Implementation of Monocular Visual Odometry Pipeline

Categories Courseworks

This project is from the course “Vision Algorithms for Mobile Robotics” of ETH Zurich in Autumn 2016.

The goal of the project is implementing a monocular visual odometry pipeline.

Jihwan Youn, Dongho Kang and Jaeyoung Lim contributed to the project and the course was instructed by Prof. Davide Scaramuzza


Our Visual Odometry pipeline(VO pipeline) consists of initialization, continuous operation, and bundle adjustment as shown in figure 1. A loop closure module was also implemented but excluded from the experimental result.

Figure 1: Overview of the visual odometry pipeline.

The initialization module outputs the initial pose and landmarks based on the manually selected two images, I0 and I1. The process frame uses the pre- viously estimated pose and landmarks to continuously estimate the current pose.

Additionally, VO pipeline performs window-based bundle adjustment to optimize the poses and the landmarks by minimizing the reprojection error in a nonlinear fashion.

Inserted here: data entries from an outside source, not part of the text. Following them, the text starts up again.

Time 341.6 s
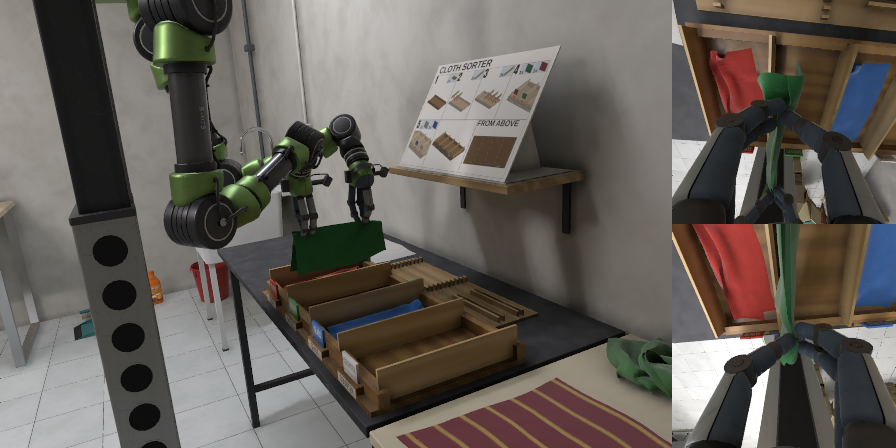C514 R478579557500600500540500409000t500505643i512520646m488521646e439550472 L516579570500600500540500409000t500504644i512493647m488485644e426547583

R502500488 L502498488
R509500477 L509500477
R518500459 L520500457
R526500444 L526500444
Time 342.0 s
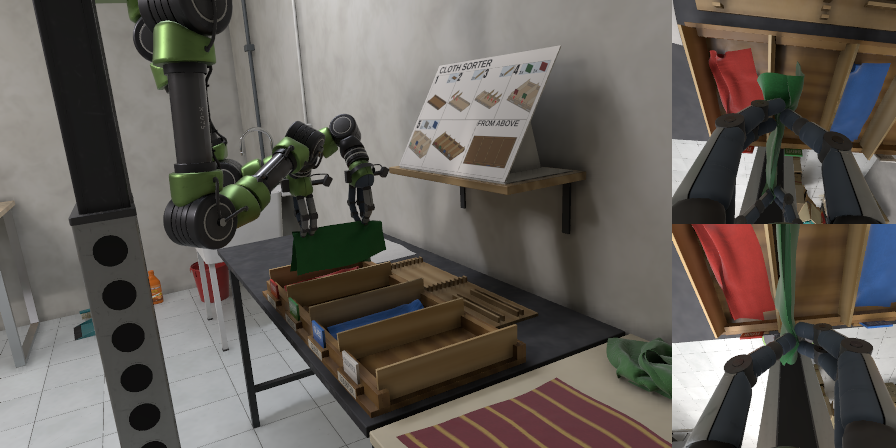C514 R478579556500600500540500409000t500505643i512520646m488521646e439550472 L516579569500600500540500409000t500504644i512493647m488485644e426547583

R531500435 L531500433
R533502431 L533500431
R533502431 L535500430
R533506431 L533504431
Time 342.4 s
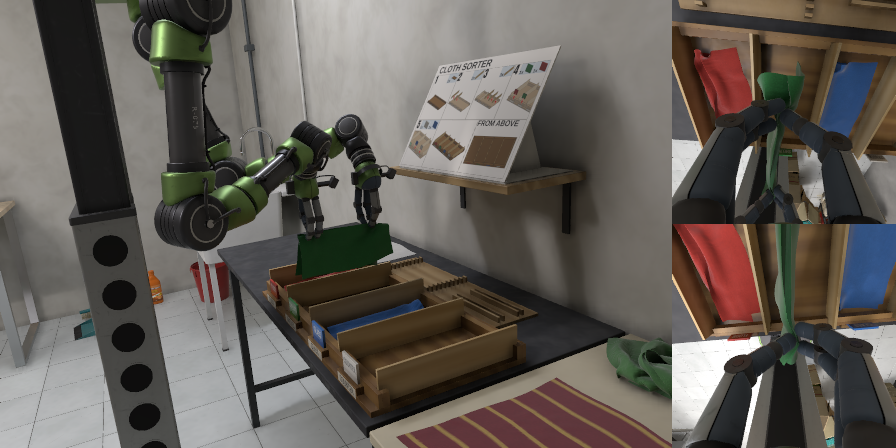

A loop closure feature was added by storing the landmark history. However, due to the poor robustness of place recognition function, the loop closure feature is not demonstrated properly in the demo videos


The code was implemented in MATLAB language and was tested in MATLAB R2016b version. Four datasets were used to assess the performance of our VO pipeline.

KITTI dataset

KITTI dataset shows significant scale drift without the bundle adjustment implementation. After bundle adjustment, the VO pipeline is robust enough to run to the end of the dataset.

MALAGA dataset

MALAGA dataset shows scale drift even after bundle adjustment. This is thought to be from the large variations of landmark distance from the camera.

PARKING dataset

Parking dataset shows robust performance even though the camera is facing the right angle to the direction of travel. Parking has an accumulative error as the dataset has no loop even though running bundle adjustment.

SEOUL dataset

A custom dataset was constructed to verify that the visual odometry pipeline is robust enough to work in various environments. The custom dataset is based on 360 sequence of images taken from an iPhone 6s. While taking the images the camera had a fixed focal length and the images were down sam- pled by a factor of 0.2 for computational issues in calibrating the camera and rectifying images. Images were filmed in a narrow alley in Seoul, Republic of Korea in December 27th 2016.

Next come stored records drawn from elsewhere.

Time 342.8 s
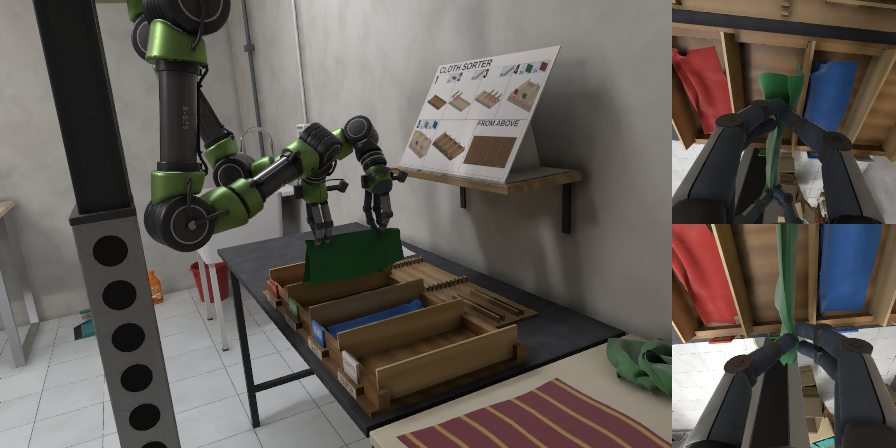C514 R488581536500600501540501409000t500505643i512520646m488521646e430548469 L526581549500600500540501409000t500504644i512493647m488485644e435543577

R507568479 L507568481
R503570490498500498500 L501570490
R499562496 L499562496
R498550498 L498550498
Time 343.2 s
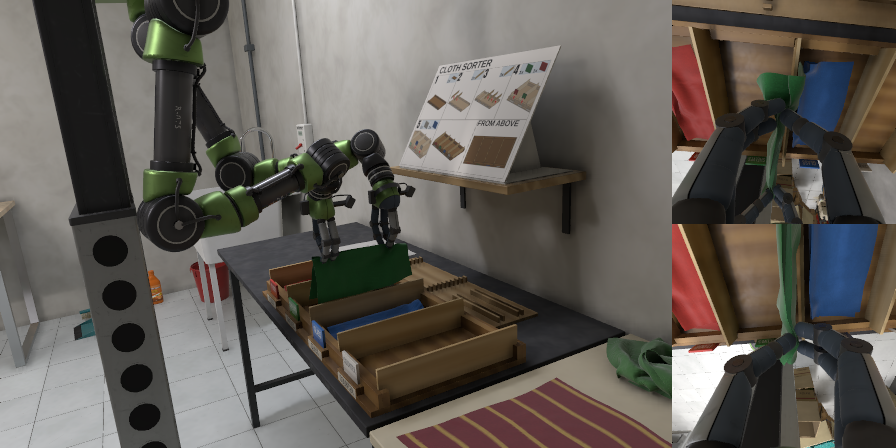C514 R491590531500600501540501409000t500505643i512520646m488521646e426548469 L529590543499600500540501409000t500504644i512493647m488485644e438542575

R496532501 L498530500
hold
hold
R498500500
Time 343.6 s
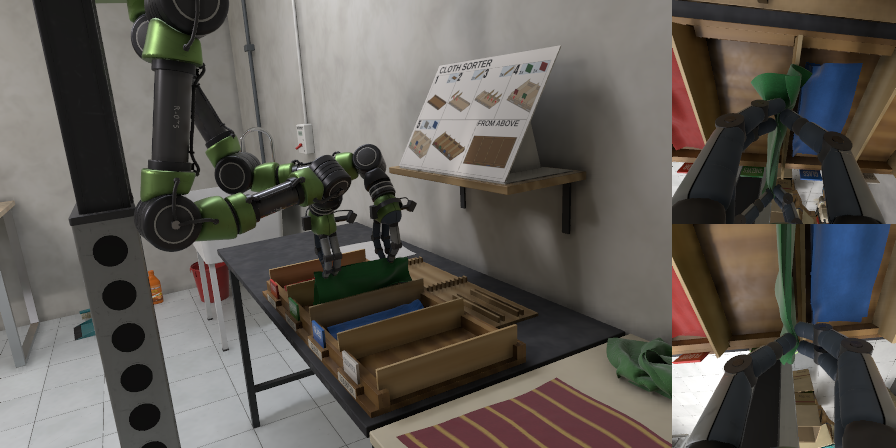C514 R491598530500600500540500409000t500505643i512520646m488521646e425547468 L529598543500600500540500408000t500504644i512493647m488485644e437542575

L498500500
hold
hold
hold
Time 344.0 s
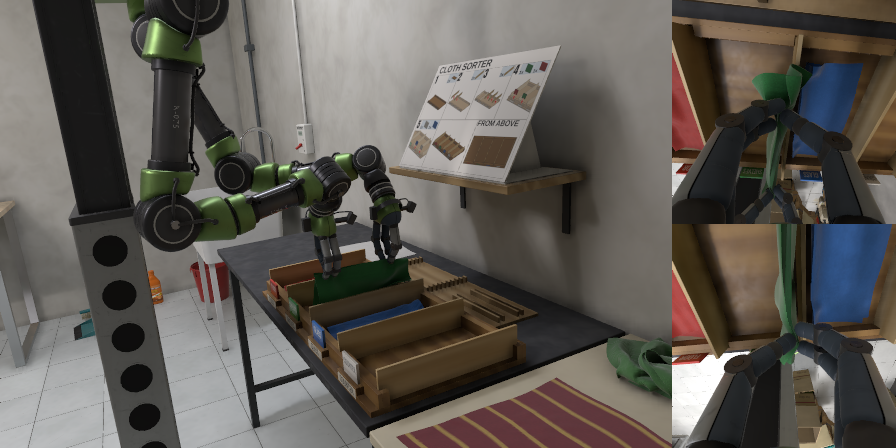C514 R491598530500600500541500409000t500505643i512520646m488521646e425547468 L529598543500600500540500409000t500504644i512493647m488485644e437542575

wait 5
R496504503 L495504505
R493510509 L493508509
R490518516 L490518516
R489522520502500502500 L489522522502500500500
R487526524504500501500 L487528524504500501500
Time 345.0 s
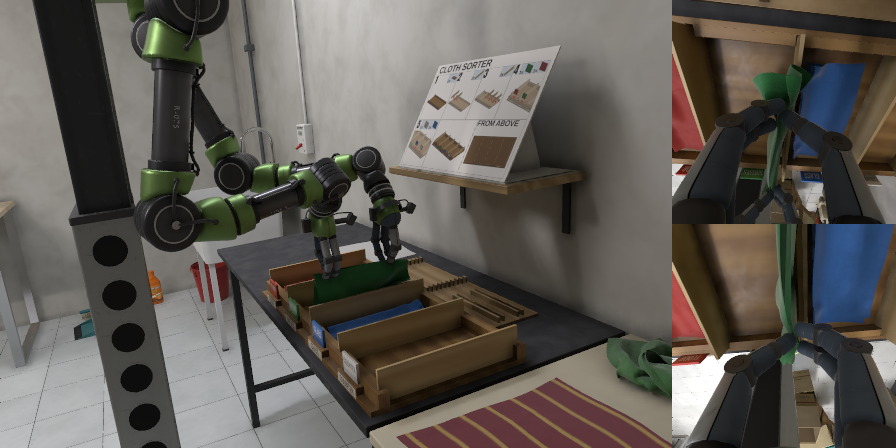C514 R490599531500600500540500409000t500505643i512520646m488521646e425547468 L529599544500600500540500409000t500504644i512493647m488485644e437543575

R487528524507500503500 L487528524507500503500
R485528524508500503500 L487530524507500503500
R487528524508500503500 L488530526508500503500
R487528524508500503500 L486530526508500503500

The successful trajectory estimation of the VO pipeline in a narrow alley with large variations of landmark distance and illumination changes shows robust performance of the VO pipeline.

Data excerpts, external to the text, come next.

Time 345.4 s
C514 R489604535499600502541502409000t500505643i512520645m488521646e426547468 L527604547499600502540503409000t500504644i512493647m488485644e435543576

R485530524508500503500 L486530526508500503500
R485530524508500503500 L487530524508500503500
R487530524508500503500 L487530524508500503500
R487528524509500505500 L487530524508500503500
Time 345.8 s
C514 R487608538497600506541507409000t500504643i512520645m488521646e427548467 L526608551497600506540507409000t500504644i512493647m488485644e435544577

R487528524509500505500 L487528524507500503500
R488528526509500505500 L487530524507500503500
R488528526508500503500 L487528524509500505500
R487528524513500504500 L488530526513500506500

We successfully implemented a fully working and robust monocular visual odometry pipeline as well as the additional features as the following:

  • An appealing visualization was implemented including keypoint tracking information, camera heading and trajectory in each frame. A full landmark and trajectory visualization is also implemented.
  • Many ideas for improving the performance of the VO pipeline.
  • Refined estimated pose by minimizing reprojection error.
  • VO pipeline verification on a custom recorded dataset.
  • Full bundle adjustment(motion and structure)
  • Not fully working but implemented loop closure module using place recognition.